Bug #27808 Infinite looping in circular replication
Submitted: 13 Apr 2007 13:02 Modified: 22 Oct 2008 6:44
Reporter: Lars Thalmann Email Updates:
Status: Duplicate Impact on me:
None 
Category:MySQL Server: Replication Severity:S3 (Non-critical)
Version:5.1 OS:Any
Assigned to: Assigned Account CPU Architecture:Any
Triage: D2 (Serious)

[13 Apr 2007 13:02] Lars Thalmann
Description:
There are two cases when events can loop forever.

1. If a server fails in circular replication
   and the user fail-over the replication.

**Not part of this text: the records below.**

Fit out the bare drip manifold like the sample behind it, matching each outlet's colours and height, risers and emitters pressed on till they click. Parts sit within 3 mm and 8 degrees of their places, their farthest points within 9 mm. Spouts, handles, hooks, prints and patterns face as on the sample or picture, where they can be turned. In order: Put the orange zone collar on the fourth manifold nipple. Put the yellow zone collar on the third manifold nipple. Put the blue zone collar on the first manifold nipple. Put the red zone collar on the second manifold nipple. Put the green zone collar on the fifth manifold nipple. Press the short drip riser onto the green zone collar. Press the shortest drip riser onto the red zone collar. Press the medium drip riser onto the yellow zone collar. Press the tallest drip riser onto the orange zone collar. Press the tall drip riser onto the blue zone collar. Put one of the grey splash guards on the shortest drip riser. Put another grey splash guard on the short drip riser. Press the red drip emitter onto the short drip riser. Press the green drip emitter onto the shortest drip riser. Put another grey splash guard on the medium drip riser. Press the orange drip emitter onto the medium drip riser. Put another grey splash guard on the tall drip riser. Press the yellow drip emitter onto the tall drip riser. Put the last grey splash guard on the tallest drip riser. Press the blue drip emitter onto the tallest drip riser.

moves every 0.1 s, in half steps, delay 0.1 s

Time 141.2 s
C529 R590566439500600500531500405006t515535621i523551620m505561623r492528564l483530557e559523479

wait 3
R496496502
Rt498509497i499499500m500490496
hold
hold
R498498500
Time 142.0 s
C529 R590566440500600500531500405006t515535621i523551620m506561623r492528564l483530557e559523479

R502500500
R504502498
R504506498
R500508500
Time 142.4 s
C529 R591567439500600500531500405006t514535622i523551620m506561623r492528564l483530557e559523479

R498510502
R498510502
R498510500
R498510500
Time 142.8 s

2. When using a cluster and an event is created at 
   a cluster server and the event is received by the same
   cluster later by another server.
   
Example for case 1
------------------
Consider the following scenario:

- Replication in circle of three servers: A->B->C->A.
- Server B fails
- User lets C replicate from A instead: A->C->A.

If, at the time B fails, there was an event 
generated by B which has arrived at A, 
but not yet received back to B then this event 
will loop forever in the circle A->C->A.

Example for case 2
------------------
Consider the following scenario:

- One cluster with MySQL servers A,B.
- One cluster with MySQL servers C,D.
- Replication A->C, D->B.

Any row changed at A, will be replicated A->C, D->B and at B 
it will be applied for the second time in the same cluster.

(This bug is weakly related to BUG#17095.)

How to repeat:
See scenarios above.

Suggested fix:
Introduce possibility to filter events from multiple masters 
on a slave:

  CHANGE MASTER SERVER_ID_FILTER=<list of server ids>;

Example:

  CHANGE MASTER SERVER_ID_FILTER=1,2,3;

The intension of this is that the slave will filter all events that
has originating server id either 1, 2, or 3.
[16 Apr 2007 21:37] Lars Thalmann
This is how one would issue the statement:

Case 1:
-------
When the server B fails in A->B->C->A, one would:

1. Wait for C to process its entire relay log.  Then as much info from
   B as possible have been received by C.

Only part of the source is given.